L' application de la méthode transaction par transaction, particulièrement justifiée lorsque l' exportateur s' est rendu coupable de manoeuvres visant à dissimuler le dumping, ne saurait être limitée aux seuls cas où de tels comportements ont été constatés par les institutions.

Parties

Dans l' affaire C-178/87,

Minolta Camera Co. Ltd Osaka, Japon, représentée par MM. Christopher McGonigal et Simon Holmes, solicitors de l' étude Clifford Chance, Londres, ayant élu domicile à Luxembourg en l' étude de Me Jean-Claude Wolter, 8, rue Zithe,

partie requérante,

contre

Conseil des Communautés européennes, représenté par MM. Hans-Juergen Lambers, directeur au service juridique, et Erik Stein, conseiller juridique, en qualité d' agents, assistés de Mes Hans-Juergen Rabe et Michael Schuette, avocats respectivement au barreau de Hambourg et à celui de Bruxelles, ayant élu domicile à Luxembourg auprès de M. Joerg Kaeser, directeur de la direction des affaires juridiques de la Banque européenne d' investissement, 100, boulevard Konrad Adenauer, Kirchberg,

partie défenderesse,

soutenu par

Commission des Communautés européennes, représentée par MM. John Temple Lang, conseiller juridique, et Eric White, membre du service juridique, en qualité d' agents, ayant élu domicile à Luxembourg auprès de M. Roberto Hayder, représentant du service juridique, Centre Wagner, Kirchberg,

partie intervenante,

et par

Committee of European Copier Manufacturers (CECOM), Cologne, représenté par Mes Dietrich Ehle et Volker Schiller, avocats au barreau de Cologne, ayant élu domicile à Luxembourg en l' étude de Mes Arendt et Harles, 4, avenue Marie-Thérèse,

partie intervenante,

ayant pour objet l' annulation du règlement (CEE) n 535/87 du Conseil, du 23 février 1987, instituant un droit antidumping définitif sur les importations de photocopieurs à papier ordinaire originaires du Japon (JO L 54, p. 12), dans la mesure où il s' applique à la requérante,

LA COUR (cinquième chambre),

composée de M. R. Joliet, président de chambre, Sir Gordon Slynn, MM. F. Grévisse, J. C. Moitinho de Almeida et M. Zuleeg, juges,

avocat général: M. J. Mischo

greffier: Mme D. Louterman-Hubeau, administrateur principal

vu le rapport d' audience,

ayant entendu les parties en leur plaidoirie à l' audience du 3 octobre 1990,

ayant entendu l' avocat général en ses conclusions à l' audience du 13 décembre 1990,

rend le présent

Arrêt

Motifs de l'arrêt

1 Par requête déposée au greffe de la Cour le 9 juin 1987, la société Minolta Camera Co. Ltd (ci-après "Minolta"), ayant son siège à Osaka, a, en vertu de l' article 173, deuxième alinéa, du traité CEE, demandé l' annulation du règlement (CEE) n 535/87 du Conseil, du 23 février 1987, instituant un droit antidumping définitif sur les importations de photocopieurs à papier ordinaire originaires du Japon (JO L 54, p. 12, ci-après "règlement attaqué"), dans la mesure où il s' applique à la requérante.

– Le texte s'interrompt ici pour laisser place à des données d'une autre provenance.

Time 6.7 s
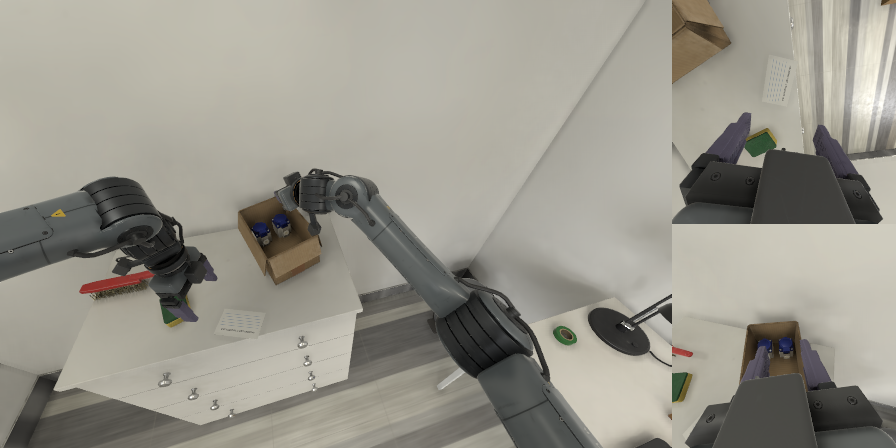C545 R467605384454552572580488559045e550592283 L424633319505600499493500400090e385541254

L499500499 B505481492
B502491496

2 Minolta est une société qui fabrique des photocopieurs à papier ordinaire (ci-après "PPC"). Dans la Communauté, elle vend ses PPC exclusivement à Minolta Camera Handelsgesellschaft mbH (ci-après "Minolta Allemagne"), son distributeur en Allemagne, qui vend à la fois à des clients indépendants et aux distributeurs exclusifs dans les autres États membres. Au Japon, Minolta vend ses PPC par l' intermédiaire de sa filiale, Minolta Business Equipment Trading Co. Ltd (ci-après "MJS"), qui a différentes
succursales au Japon et vend à des concessionnaires et à des utilisateurs finals.

3 En juillet 1985, Minolta a fait l' objet, avec d' autres producteurs japonais, d' une plainte déposée auprès de la Commission par le comité des fabricants européens d' appareils de copie, qui l' accusait de vendre ses produits dans la Communauté à des prix de dumping.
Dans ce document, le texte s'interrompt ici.